Follow-up: How does posix_fadvise() allow applications to influence page cache behavior, and when would you use it?Follow-up Answer:
posix_fadvise() lets applications give hints to the kernel about their access patterns. POSIX_FADV_SEQUENTIAL tells the kernel to increase read-ahead (prefetch more pages ahead of the current read position). POSIX_FADV_RANDOM disables read-ahead, which is better for random-access patterns like database index lookups. POSIX_FADV_WILLNEED asks the kernel to prefetch the specified range into cache (asynchronous read-ahead). POSIX_FADV_DONTNEED tells the kernel that the specified range is no longer needed and can be evicted from cache. I would use DONTNEED after processing a large file in a streaming fashion (like log processing) to avoid polluting the cache with data that will never be re-read. I would use WILLNEED before a database knows it will need specific pages for an upcoming query.

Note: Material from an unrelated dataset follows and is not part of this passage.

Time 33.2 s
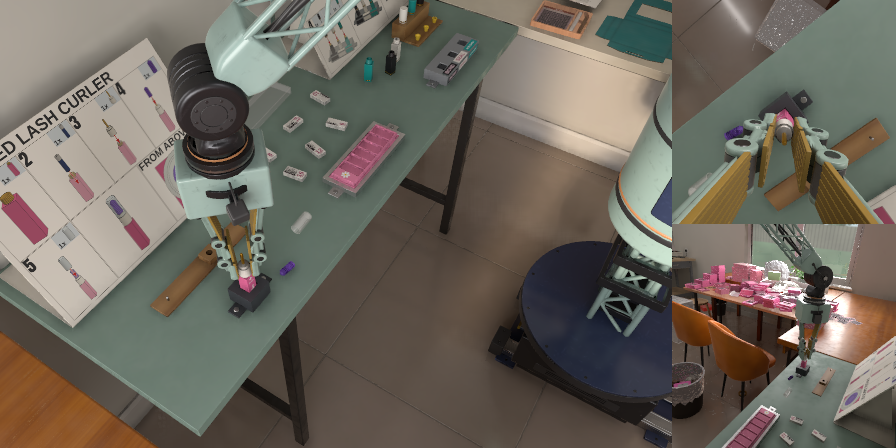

Compare ext4 and XFS for a write-heavy workload with many small files. What are the internal architectural differences that affect performance?
Strong Answer:
For write-heavy workloads with many small files, XFS generally outperforms ext4 due to fundamental architectural differences in allocation and journaling.
ext4 uses a bitmap-based block allocator: it searches free space bitmaps for available blocks. For many small files, this creates contention on the bitmap locks and can lead to fragmentation as the allocator struggles to find contiguous free space among many small allocations. ext4’s journaling (jbd2) writes metadata changes to a journal before committing them to their final locations, and the journal is a single sequential log shared by all operations.
XFS uses B+ tree-based allocation groups. The filesystem is divided into independent allocation groups (AGs), each with its own B+ trees for free space, inodes, and extents. This parallelism means multiple threads can allocate blocks in different AGs simultaneously without contending on a single lock. XFS also uses delayed allocation aggressively: it defers block allocation until writeback time, which allows the allocator to make better decisions about contiguity.
For journaling, XFS uses delayed logging: metadata changes are accumulated in memory and flushed in batches, reducing journal I/O. ext4’s jbd2 commits more frequently by default (every 5 seconds).
The practical impact: on a server creating millions of small files per day, XFS’s allocation group parallelism and B+ tree-based free space tracking significantly reduce lock contention and provide more predictable latency. ext4 is better for simpler workloads and has wider tooling support (fsck is more mature).
Follow-up: How does the VFS abstraction layer allow both filesystems to coexist, and what is the performance cost of that abstraction?Follow-up Answer:
VFS defines a set of operation tables (super_operations, inode_operations, file_operations, address_space_operations) that each filesystem implements. When user space calls write(), VFS dispatches through file->f_op->write_iter() which is a function pointer set by the filesystem during open(). This is a single indirect function call overhead — roughly 1-2 nanoseconds on modern CPUs. Given that the actual I/O work takes microseconds to milliseconds, the VFS abstraction cost is negligible (less than 0.01% of total I/O time). The real benefit is enormous: applications, system calls, and kernel subsystems (page cache, memory mapping) work identically regardless of the underlying filesystem. This is why you can switch from ext4 to XFS by simply reformatting and remounting without changing any application code.